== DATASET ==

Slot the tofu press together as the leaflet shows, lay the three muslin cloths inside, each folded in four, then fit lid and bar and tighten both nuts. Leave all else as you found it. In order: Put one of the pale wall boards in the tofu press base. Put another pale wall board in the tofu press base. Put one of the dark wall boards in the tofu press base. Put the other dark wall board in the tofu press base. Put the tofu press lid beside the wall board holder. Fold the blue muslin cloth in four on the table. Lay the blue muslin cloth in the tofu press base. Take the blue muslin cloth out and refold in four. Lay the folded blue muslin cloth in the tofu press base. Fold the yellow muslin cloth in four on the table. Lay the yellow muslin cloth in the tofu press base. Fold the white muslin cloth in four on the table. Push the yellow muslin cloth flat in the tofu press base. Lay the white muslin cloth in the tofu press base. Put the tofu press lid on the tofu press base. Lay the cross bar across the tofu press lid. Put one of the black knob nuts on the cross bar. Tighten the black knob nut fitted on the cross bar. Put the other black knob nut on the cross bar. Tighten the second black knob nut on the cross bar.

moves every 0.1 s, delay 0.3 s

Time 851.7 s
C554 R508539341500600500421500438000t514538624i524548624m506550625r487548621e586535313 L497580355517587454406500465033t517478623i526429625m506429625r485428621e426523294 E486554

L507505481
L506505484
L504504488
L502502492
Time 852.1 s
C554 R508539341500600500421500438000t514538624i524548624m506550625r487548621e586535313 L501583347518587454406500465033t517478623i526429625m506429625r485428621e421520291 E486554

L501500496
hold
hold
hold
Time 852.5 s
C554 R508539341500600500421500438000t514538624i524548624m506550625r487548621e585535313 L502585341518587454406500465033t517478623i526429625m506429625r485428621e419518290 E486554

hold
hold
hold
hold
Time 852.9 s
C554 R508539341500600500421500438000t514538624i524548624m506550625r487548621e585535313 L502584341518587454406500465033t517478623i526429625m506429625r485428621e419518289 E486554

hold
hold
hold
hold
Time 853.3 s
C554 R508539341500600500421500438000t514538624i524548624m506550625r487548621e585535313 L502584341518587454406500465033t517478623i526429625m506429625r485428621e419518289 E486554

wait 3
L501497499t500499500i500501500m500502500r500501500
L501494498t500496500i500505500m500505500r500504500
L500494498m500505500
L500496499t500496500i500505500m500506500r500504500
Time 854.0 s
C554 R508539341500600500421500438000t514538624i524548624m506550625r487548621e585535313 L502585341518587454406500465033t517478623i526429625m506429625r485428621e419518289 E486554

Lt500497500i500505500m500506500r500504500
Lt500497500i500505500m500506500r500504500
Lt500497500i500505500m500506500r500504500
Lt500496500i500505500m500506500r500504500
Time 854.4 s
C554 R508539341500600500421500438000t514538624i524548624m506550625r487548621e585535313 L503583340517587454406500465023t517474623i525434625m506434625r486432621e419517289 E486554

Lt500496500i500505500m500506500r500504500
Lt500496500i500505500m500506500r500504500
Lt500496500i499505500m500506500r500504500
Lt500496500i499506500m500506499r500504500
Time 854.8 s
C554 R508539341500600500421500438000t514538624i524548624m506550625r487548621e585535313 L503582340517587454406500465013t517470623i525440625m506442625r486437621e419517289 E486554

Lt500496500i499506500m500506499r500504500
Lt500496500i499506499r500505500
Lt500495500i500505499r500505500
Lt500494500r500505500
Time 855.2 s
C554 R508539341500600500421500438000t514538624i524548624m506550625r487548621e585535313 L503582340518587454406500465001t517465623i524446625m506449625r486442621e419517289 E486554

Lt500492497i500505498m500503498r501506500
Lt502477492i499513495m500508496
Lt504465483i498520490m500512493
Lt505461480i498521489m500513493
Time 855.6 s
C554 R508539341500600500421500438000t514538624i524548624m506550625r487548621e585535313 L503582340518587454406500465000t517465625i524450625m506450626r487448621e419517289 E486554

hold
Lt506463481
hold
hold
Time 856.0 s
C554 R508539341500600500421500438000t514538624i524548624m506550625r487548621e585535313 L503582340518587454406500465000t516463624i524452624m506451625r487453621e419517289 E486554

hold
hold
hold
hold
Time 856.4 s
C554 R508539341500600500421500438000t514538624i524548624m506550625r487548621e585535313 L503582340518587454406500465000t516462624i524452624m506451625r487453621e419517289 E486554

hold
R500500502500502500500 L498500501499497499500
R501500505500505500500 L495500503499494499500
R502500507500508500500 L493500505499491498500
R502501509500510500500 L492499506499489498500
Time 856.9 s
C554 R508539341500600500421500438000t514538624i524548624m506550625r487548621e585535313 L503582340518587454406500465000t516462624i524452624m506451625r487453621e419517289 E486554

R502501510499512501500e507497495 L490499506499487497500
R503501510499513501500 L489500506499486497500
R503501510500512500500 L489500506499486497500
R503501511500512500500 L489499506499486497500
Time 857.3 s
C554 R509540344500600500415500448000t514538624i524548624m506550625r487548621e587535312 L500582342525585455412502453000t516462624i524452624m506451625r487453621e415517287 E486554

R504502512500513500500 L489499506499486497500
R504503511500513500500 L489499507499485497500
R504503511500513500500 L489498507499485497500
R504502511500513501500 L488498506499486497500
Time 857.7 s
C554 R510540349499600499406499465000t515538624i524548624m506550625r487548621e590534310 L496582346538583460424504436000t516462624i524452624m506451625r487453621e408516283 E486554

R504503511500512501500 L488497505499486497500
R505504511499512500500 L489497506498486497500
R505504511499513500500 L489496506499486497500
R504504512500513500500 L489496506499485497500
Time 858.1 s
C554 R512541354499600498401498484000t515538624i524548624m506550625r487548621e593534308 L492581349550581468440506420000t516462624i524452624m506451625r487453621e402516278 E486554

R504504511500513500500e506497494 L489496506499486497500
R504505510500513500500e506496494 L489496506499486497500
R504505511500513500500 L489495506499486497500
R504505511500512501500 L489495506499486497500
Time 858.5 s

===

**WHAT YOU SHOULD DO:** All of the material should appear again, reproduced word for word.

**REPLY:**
Slot the tofu press together as the leaflet shows, lay the three muslin cloths inside, each folded in four, then fit lid and bar and tighten both nuts. Leave all else as you found it. In order: Put one of the pale wall boards in the tofu press base. Put another pale wall board in the tofu press base. Put one of the dark wall boards in the tofu press base. Put the other dark wall board in the tofu press base. Put the tofu press lid beside the wall board holder. Fold the blue muslin cloth in four on the table. Lay the blue muslin cloth in the tofu press base. Take the blue muslin cloth out and refold in four. Lay the folded blue muslin cloth in the tofu press base. Fold the yellow muslin cloth in four on the table. Lay the yellow muslin cloth in the tofu press base. Fold the white muslin cloth in four on the table. Push the yellow muslin cloth flat in the tofu press base. Lay the white muslin cloth in the tofu press base. Put the tofu press lid on the tofu press base. Lay the cross bar across the tofu press lid. Put one of the black knob nuts on the cross bar. Tighten the black knob nut fitted on the cross bar. Put the other black knob nut on the cross bar. Tighten the second black knob nut on the cross bar.

moves every 0.1 s, delay 0.3 s

Time 851.7 s
C554 R508539341500600500421500438000t514538624i524548624m506550625r487548621e586535313 L497580355517587454406500465033t517478623i526429625m506429625r485428621e426523294 E486554

L507505481
L506505484
L504504488
L502502492
Time 852.1 s
C554 R508539341500600500421500438000t514538624i524548624m506550625r487548621e586535313 L501583347518587454406500465033t517478623i526429625m506429625r485428621e421520291 E486554

L501500496
hold
hold
hold
Time 852.5 s
C554 R508539341500600500421500438000t514538624i524548624m506550625r487548621e585535313 L502585341518587454406500465033t517478623i526429625m506429625r485428621e419518290 E486554

hold
hold
hold
hold
Time 852.9 s
C554 R508539341500600500421500438000t514538624i524548624m506550625r487548621e585535313 L502584341518587454406500465033t517478623i526429625m506429625r485428621e419518289 E486554

hold
hold
hold
hold
Time 853.3 s
C554 R508539341500600500421500438000t514538624i524548624m506550625r487548621e585535313 L502584341518587454406500465033t517478623i526429625m506429625r485428621e419518289 E486554

wait 3
L501497499t500499500i500501500m500502500r500501500
L501494498t500496500i500505500m500505500r500504500
L500494498m500505500
L500496499t500496500i500505500m500506500r500504500
Time 854.0 s
C554 R508539341500600500421500438000t514538624i524548624m506550625r487548621e585535313 L502585341518587454406500465033t517478623i526429625m506429625r485428621e419518289 E486554

Lt500497500i500505500m500506500r500504500
Lt500497500i500505500m500506500r500504500
Lt500497500i500505500m500506500r500504500
Lt500496500i500505500m500506500r500504500
Time 854.4 s
C554 R508539341500600500421500438000t514538624i524548624m506550625r487548621e585535313 L503583340517587454406500465023t517474623i525434625m506434625r486432621e419517289 E486554

Lt500496500i500505500m500506500r500504500
Lt500496500i500505500m500506500r500504500
Lt500496500i499505500m500506500r500504500
Lt500496500i499506500m500506499r500504500
Time 854.8 s
C554 R508539341500600500421500438000t514538624i524548624m506550625r487548621e585535313 L503582340517587454406500465013t517470623i525440625m506442625r486437621e419517289 E486554

Lt500496500i499506500m500506499r500504500
Lt500496500i499506499r500505500
Lt500495500i500505499r500505500
Lt500494500r500505500
Time 855.2 s
C554 R508539341500600500421500438000t514538624i524548624m506550625r487548621e585535313 L503582340518587454406500465001t517465623i524446625m506449625r486442621e419517289 E486554

Lt500492497i500505498m500503498r501506500
Lt502477492i499513495m500508496
Lt504465483i498520490m500512493
Lt505461480i498521489m500513493
Time 855.6 s
C554 R508539341500600500421500438000t514538624i524548624m506550625r487548621e585535313 L503582340518587454406500465000t517465625i524450625m506450626r487448621e419517289 E486554

hold
Lt506463481
hold
hold
Time 856.0 s
C554 R508539341500600500421500438000t514538624i524548624m506550625r487548621e585535313 L503582340518587454406500465000t516463624i524452624m506451625r487453621e419517289 E486554

hold
hold
hold
hold
Time 856.4 s
C554 R508539341500600500421500438000t514538624i524548624m506550625r487548621e585535313 L503582340518587454406500465000t516462624i524452624m506451625r487453621e419517289 E486554

hold
R500500502500502500500 L498500501499497499500
R501500505500505500500 L495500503499494499500
R502500507500508500500 L493500505499491498500
R502501509500510500500 L492499506499489498500
Time 856.9 s
C554 R508539341500600500421500438000t514538624i524548624m506550625r487548621e585535313 L503582340518587454406500465000t516462624i524452624m506451625r487453621e419517289 E486554

R502501510499512501500e507497495 L490499506499487497500
R503501510499513501500 L489500506499486497500
R503501510500512500500 L489500506499486497500
R503501511500512500500 L489499506499486497500
Time 857.3 s
C554 R509540344500600500415500448000t514538624i524548624m506550625r487548621e587535312 L500582342525585455412502453000t516462624i524452624m506451625r487453621e415517287 E486554

R504502512500513500500 L489499506499486497500
R504503511500513500500 L489499507499485497500
R504503511500513500500 L489498507499485497500
R504502511500513501500 L488498506499486497500
Time 857.7 s
C554 R510540349499600499406499465000t515538624i524548624m506550625r487548621e590534310 L496582346538583460424504436000t516462624i524452624m506451625r487453621e408516283 E486554

R504503511500512501500 L488497505499486497500
R505504511499512500500 L489497506498486497500
R505504511499513500500 L489496506499486497500
R504504512500513500500 L489496506499485497500
Time 858.1 s
C554 R512541354499600498401498484000t515538624i524548624m506550625r487548621e593534308 L492581349550581468440506420000t516462624i524452624m506451625r487453621e402516278 E486554

R504504511500513500500e506497494 L489496506499486497500
R504505510500513500500e506496494 L489496506499486497500
R504505511500513500500 L489495506499486497500
R504505511500512501500 L489495506499486497500
Time 858.5 s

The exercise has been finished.